The court agreed with the woman, and found no evidence of alteration. Thus, she was entitled to the full $3,000. What is especially interesting, is that the Court in Davidson explicitly affirmed that a contract to leave property by will, is enforceable if it can be proven:
Finally, in Brownscombe v. Alberta (Public Trustee), 1969 CarswellAlta 31,  S.C.R. 658, the claimant had worked for some 26 years for a disabled farmer. The claimant received little in the way of wages during the whole period but relied on repeated oral promises that the farmer would leave the farm by will to the claimant.
The farmer later died without a will. There was no written contract. The Supreme Court however held that the contract had been partly performed, and thus could be enforced, and property given to the claimant.
In short, for persons who have provided labor in response to a promised testamentary gift, the law will provide a remedy. Depending on the specific facts, such remedy would likely be available under a combination of contractual rights, proprietary estoppel or unjust enrichment.
Lessons offered by Munro:
Munro is unique, in that few (if any) prior decisions involve a court proceeding which was brought while the testator is still alive.

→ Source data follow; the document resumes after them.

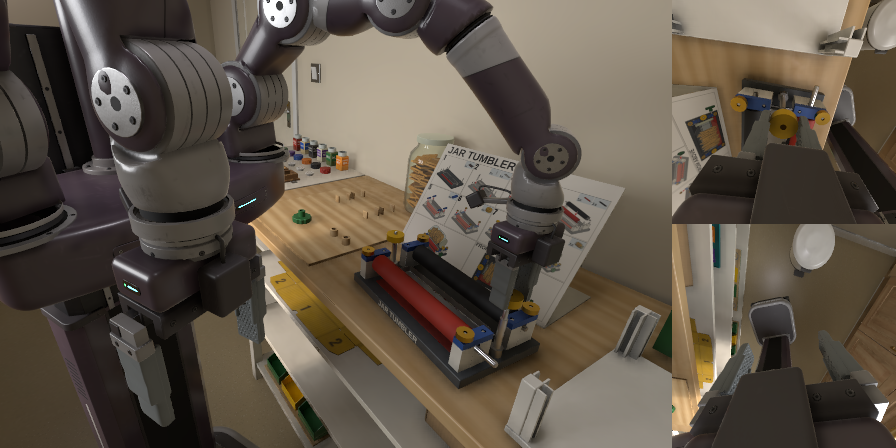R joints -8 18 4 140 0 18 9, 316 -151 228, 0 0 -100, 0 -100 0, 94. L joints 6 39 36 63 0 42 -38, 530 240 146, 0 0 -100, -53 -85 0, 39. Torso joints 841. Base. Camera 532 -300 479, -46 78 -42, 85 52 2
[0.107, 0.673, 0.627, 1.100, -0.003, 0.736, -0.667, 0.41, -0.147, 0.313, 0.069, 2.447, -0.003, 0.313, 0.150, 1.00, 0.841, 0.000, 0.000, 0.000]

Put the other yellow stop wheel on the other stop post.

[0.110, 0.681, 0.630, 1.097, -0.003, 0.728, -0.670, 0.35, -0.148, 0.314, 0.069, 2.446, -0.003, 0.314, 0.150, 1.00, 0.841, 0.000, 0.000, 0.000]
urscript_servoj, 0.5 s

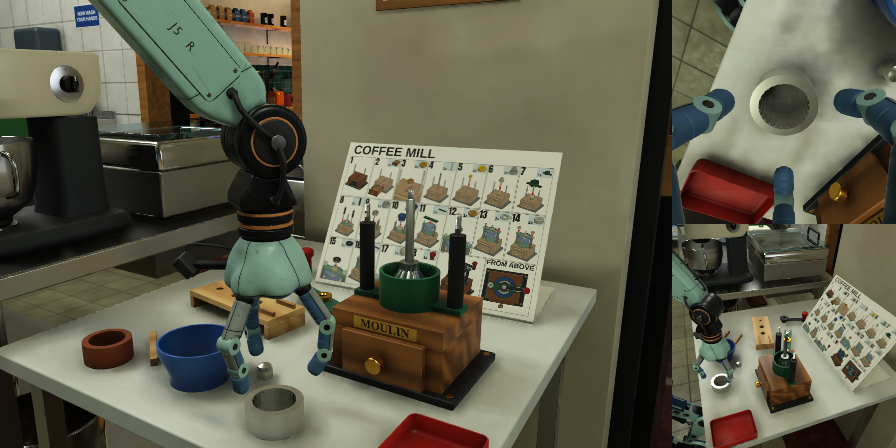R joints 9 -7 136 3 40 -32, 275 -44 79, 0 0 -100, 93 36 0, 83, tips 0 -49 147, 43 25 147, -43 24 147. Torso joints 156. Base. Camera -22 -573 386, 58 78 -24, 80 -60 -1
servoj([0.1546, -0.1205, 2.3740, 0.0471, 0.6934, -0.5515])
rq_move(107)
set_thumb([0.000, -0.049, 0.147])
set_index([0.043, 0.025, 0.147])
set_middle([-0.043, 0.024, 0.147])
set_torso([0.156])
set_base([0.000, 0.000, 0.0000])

Munro shows that such a contract is enforceable, should the testator attempt to violate the contract. In other words, the person will be held to their promise, and lose any testamentary autonomy to decide what will happen to their estate.
From a practical view, a contract to receive property under the will of another person is not always an ideal way of proceeding. First, it is subject to various uncertainties:
- For example, what if the “testator” falls on hard financial times, and is required to dispose of certain property during their lifetime (after all, a Will operates from the date of death, and only governs what property exists as of death);
- Second, what if they go rogue and make a new secret will without disclosing it (such a will could be challenged, but that takes time and money to do so);
- Third, unless the agreement is carefully documented, providing its terms in court may take time and expense. A common thread throughout most cases of contractually promised bequests, is that the underlying agreements were drawn up without lawyers (or never put in writing at all).
Thus, in a perfect world, a labourer would instead insist on a lawyer-drawn contract, which provided for specific value to be exchanged by the other side, during the lifetime of the other party. However, all lawyers find their client’s situation as they come. Moreover, it may be that the person one is dealing with, will not agree to anything but a promise to leave property by their will.
Thus, for such circumstances, the outcome in Munro proves that a valuable judicial remedy exists for those who have been promised property under the will of another person. While Munro was a decision of a British Columbia court, there appeared to be nothing in it that was specific to British Columbia law or legislation. As such, it would be open to other Canadian courts to follow its lead.